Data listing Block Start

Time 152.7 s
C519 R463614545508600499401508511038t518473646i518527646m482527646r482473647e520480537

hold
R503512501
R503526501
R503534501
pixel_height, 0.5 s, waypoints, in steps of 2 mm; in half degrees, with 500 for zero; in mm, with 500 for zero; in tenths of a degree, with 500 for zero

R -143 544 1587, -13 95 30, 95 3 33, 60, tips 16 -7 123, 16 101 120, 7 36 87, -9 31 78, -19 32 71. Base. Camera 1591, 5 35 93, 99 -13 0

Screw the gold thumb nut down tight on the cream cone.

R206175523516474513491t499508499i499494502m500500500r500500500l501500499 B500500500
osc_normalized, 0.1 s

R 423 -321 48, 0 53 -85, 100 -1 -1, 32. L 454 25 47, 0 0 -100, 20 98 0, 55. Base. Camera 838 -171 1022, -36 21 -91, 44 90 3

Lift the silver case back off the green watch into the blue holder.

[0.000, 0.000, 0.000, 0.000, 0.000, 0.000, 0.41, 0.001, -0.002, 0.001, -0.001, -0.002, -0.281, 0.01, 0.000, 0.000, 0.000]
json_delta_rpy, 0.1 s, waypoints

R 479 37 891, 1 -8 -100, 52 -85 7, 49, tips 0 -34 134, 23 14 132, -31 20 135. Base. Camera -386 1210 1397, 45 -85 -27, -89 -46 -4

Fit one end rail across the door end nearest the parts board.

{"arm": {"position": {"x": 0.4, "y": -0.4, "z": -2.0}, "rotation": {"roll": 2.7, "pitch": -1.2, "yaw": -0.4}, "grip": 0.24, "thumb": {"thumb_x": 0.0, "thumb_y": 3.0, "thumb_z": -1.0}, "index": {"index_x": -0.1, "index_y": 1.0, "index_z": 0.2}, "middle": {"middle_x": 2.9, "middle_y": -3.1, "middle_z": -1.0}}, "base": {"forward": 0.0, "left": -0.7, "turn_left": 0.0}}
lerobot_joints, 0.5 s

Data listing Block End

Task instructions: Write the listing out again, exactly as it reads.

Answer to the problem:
Time 152.7 s
C519 R463614545508600499401508511038t518473646i518527646m482527646r482473647e520480537

hold
R503512501
R503526501
R503534501
pixel_height, 0.5 s, waypoints, in steps of 2 mm; in half degrees, with 500 for zero; in mm, with 500 for zero; in tenths of a degree, with 500 for zero

R -143 544 1587, -13 95 30, 95 3 33, 60, tips 16 -7 123, 16 101 120, 7 36 87, -9 31 78, -19 32 71. Base. Camera 1591, 5 35 93, 99 -13 0

Screw the gold thumb nut down tight on the cream cone.

R206175523516474513491t499508499i499494502m500500500r500500500l501500499 B500500500
osc_normalized, 0.1 s

R 423 -321 48, 0 53 -85, 100 -1 -1, 32. L 454 25 47, 0 0 -100, 20 98 0, 55. Base. Camera 838 -171 1022, -36 21 -91, 44 90 3

Lift the silver case back off the green watch into the blue holder.

[0.000, 0.000, 0.000, 0.000, 0.000, 0.000, 0.41, 0.001, -0.002, 0.001, -0.001, -0.002, -0.281, 0.01, 0.000, 0.000, 0.000]
json_delta_rpy, 0.1 s, waypoints

R 479 37 891, 1 -8 -100, 52 -85 7, 49, tips 0 -34 134, 23 14 132, -31 20 135. Base. Camera -386 1210 1397, 45 -85 -27, -89 -46 -4

Fit one end rail across the door end nearest the parts board.

{"arm": {"position": {"x": 0.4, "y": -0.4, "z": -2.0}, "rotation": {"roll": 2.7, "pitch": -1.2, "yaw": -0.4}, "grip": 0.24, "thumb": {"thumb_x": 0.0, "thumb_y": 3.0, "thumb_z": -1.0}, "index": {"index_x": -0.1, "index_y": 1.0, "index_z": 0.2}, "middle": {"middle_x": 2.9, "middle_y": -3.1, "middle_z": -1.0}}, "base": {"forward": 0.0, "left": -0.7, "turn_left": 0.0}}
lerobot_joints, 0.5 s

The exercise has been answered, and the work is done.